You are correct: a tree filter or an index filter would be the way to do this with git filter-branch.

The tree filter is easier, but much slower (easily 10 to 100 times slower). The way a tree filter works is that your supplied command is run in a temporary directory that contains all, and only, the files that were present in the original (now being copied) commit. Any files your command leaves behind, remain in the copied commit. Any files your command creates in the temporary directory, are also in the copied commit. (You may create or remove directories within the temporary directory with no effect either way, since Git stores only the files.) Hence, to remove everything except A and B, write a command that removes every file that is in something other than either A or B:

find . -name A -prune -o -name B -prune -o -print0 | xargs -0 rm

for instance.

The index filter is harder, but faster because Git does not have to copy all the files out to a file tree and then re-scan the file tree to build a new index, in order to copy the original commit. Instead, it provides only an index, which you can then manipulate with commands like git rm -rf --cached --ignore-unmatch for instance, or git update-index for the most general case. But, now the only tools you have are those in Git that manipulate the index. There is no fancy Unix find command.

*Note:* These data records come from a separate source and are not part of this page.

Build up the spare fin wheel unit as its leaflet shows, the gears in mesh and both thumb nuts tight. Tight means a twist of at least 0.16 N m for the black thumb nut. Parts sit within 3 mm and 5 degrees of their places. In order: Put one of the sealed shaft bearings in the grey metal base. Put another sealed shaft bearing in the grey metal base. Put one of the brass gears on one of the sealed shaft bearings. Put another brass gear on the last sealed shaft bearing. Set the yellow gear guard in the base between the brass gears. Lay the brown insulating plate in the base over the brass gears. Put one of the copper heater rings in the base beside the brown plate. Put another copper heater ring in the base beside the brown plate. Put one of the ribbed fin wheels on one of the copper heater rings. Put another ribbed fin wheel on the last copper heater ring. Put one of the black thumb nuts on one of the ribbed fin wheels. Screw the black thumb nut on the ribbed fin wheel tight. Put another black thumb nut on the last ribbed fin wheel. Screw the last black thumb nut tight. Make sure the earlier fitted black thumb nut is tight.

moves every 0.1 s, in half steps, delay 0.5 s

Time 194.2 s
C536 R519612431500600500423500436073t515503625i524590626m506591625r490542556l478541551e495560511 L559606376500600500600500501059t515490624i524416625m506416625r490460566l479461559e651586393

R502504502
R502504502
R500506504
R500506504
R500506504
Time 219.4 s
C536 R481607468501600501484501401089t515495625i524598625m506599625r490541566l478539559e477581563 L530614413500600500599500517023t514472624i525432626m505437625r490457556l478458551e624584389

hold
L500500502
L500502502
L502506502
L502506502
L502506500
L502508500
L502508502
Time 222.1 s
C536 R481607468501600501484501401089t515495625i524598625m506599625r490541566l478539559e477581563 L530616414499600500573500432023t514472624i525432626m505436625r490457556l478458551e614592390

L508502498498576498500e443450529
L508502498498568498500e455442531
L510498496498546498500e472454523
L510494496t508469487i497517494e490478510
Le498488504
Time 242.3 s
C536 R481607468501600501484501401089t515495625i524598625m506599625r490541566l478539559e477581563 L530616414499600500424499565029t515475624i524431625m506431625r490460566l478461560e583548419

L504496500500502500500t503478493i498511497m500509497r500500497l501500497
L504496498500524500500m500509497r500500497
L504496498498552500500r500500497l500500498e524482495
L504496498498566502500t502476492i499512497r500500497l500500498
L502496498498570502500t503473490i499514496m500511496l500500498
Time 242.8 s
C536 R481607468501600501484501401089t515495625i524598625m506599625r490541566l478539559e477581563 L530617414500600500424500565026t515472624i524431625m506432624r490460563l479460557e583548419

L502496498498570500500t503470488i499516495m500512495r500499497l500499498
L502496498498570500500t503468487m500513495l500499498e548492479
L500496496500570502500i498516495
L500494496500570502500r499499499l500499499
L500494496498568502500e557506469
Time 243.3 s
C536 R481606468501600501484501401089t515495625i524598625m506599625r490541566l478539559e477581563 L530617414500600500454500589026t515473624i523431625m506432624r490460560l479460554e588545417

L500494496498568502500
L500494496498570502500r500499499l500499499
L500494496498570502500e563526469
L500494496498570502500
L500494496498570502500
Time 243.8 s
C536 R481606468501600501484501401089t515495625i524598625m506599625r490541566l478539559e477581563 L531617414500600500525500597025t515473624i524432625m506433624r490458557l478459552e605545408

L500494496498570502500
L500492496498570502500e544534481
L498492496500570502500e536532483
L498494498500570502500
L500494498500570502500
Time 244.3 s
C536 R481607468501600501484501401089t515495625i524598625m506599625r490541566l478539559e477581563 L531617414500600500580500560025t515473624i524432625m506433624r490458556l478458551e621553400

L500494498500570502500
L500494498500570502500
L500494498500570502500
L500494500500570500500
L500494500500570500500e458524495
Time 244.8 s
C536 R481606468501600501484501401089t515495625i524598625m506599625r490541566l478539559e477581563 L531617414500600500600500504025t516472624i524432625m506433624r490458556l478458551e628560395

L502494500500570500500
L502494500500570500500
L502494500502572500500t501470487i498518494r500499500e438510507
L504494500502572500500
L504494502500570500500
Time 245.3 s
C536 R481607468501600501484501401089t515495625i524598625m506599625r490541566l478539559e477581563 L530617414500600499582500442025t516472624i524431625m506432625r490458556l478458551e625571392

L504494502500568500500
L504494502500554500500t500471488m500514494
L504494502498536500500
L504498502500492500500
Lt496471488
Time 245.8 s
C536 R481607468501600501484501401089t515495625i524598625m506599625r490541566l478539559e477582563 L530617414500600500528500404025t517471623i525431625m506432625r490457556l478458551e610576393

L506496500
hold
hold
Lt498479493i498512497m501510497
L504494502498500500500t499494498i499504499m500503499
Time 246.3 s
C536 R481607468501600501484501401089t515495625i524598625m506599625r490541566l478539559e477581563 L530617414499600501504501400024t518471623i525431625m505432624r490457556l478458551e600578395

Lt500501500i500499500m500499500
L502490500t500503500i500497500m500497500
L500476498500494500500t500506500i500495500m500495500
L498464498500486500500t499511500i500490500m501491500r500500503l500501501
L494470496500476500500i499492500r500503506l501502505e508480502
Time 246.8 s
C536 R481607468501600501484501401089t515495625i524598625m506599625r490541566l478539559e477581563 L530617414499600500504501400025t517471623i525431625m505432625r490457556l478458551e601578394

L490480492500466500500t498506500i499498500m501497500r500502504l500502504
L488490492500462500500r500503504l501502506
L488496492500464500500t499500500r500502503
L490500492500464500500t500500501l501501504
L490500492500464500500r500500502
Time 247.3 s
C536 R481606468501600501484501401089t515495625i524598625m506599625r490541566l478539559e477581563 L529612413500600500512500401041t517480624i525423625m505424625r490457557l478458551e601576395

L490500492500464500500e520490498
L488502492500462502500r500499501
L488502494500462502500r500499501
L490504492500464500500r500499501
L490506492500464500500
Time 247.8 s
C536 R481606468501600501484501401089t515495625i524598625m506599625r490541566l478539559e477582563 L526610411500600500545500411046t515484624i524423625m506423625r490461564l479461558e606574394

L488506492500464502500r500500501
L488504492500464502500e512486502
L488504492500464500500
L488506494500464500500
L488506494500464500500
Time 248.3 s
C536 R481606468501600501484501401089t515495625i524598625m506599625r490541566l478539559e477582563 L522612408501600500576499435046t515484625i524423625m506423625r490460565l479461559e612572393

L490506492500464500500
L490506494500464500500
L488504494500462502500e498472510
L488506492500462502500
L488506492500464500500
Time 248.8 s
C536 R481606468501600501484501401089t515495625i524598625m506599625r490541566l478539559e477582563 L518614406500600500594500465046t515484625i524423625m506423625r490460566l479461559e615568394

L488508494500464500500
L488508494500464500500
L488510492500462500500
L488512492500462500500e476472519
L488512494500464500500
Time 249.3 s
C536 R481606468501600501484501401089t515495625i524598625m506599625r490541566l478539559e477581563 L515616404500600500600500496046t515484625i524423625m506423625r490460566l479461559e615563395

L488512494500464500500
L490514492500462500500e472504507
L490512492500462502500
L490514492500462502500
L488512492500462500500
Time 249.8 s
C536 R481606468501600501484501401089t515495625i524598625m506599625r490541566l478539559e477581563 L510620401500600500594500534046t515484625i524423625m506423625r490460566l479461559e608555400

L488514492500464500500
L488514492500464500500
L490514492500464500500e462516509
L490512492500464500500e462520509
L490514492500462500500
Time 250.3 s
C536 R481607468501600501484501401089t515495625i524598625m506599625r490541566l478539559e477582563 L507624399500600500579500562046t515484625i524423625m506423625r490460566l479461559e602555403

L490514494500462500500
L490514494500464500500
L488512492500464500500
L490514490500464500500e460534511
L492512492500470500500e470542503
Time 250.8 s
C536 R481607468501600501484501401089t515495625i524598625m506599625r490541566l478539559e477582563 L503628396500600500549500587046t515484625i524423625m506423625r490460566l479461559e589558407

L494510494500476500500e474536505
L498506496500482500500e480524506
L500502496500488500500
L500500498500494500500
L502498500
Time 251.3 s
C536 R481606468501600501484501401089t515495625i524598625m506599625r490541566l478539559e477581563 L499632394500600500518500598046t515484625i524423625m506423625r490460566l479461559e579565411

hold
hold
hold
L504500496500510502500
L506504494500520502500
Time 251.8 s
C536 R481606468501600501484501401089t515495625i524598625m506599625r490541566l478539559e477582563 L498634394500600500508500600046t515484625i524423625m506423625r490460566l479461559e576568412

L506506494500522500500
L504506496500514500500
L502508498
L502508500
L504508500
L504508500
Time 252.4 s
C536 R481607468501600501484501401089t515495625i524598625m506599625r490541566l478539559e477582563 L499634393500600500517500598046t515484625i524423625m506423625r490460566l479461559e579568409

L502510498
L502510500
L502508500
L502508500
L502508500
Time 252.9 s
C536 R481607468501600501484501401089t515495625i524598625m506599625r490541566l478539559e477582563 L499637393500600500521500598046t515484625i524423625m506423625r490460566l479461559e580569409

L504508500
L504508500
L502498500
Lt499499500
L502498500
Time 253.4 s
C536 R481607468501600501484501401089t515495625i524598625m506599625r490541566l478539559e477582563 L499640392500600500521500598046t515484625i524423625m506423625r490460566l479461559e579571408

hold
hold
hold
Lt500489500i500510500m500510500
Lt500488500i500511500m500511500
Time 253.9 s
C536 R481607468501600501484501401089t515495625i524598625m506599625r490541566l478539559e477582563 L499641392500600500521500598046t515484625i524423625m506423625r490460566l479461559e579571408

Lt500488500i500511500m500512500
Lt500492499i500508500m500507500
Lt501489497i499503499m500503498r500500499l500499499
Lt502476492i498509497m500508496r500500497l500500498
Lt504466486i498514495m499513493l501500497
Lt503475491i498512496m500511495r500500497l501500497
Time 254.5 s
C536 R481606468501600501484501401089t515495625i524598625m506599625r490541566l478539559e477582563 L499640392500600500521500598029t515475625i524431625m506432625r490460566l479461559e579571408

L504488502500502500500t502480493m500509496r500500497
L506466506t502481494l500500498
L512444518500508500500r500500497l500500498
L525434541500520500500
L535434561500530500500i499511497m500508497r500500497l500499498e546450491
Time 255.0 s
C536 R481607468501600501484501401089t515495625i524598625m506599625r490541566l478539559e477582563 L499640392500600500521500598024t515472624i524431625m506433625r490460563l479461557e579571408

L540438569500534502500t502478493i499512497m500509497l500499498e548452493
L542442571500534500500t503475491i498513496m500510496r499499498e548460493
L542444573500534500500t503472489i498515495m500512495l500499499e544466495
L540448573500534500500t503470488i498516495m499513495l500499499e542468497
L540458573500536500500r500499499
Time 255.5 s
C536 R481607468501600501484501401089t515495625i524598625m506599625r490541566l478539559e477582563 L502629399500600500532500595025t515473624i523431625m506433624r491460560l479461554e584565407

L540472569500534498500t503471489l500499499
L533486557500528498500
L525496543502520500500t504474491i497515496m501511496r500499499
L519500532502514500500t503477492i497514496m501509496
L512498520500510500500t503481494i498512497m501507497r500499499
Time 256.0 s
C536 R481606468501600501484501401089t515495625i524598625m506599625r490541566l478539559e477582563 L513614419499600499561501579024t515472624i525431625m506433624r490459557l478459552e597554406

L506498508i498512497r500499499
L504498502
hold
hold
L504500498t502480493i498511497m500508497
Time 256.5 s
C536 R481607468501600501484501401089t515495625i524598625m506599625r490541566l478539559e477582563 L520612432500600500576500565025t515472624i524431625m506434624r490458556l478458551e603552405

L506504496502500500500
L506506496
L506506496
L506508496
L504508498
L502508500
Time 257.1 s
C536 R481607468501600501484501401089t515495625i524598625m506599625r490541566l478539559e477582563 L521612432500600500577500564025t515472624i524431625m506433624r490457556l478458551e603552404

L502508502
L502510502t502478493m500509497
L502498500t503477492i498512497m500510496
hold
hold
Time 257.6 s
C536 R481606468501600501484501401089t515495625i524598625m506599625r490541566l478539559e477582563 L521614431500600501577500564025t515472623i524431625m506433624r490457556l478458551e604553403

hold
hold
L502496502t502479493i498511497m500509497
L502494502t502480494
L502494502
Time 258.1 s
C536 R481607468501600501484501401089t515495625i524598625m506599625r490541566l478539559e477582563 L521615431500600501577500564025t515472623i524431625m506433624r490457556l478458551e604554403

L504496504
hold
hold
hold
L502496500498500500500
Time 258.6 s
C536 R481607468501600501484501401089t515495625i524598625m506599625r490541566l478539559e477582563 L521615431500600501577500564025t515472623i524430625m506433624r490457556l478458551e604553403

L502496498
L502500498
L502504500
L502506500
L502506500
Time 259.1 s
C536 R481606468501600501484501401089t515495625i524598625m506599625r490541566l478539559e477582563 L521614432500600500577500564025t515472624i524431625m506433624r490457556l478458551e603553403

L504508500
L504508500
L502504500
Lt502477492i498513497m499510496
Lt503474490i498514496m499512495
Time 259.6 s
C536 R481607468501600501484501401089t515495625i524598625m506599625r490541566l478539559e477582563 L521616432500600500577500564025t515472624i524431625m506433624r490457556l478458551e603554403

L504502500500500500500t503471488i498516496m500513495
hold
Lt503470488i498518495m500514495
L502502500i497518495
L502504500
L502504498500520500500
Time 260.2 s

You do, of course, have git ls-files, which reads out the current contents of the index. Hence you can write a program in whatever language you like (I would use Python first here, probably, others might start with Perl) that in essence does:

for (all files in the index)
    if (file name starts with 'A/' or 'B/')
        do nothing
    else
        add to removal list
invoke "git rm --cached" on paths in removal list

If you are willing to trust that no file name has an embedded newline, the above can be done in regular shell as:

git ls-files | IFS=$'\n' while read path; do
    case "$path" in A/*|B/*) continue;; esac
    git rm --cached "$path"
done

which is not terribly efficient (one git rm --cached per path!) but should work "out of the box" as an --index-filter.

(Untested, but probably works and should be significantly more efficient: pipe git ls-files output through grep -v to remove desired files, and pipe grep output into git update-index --force-remove --stdin. This still assumes no newlines in path names.)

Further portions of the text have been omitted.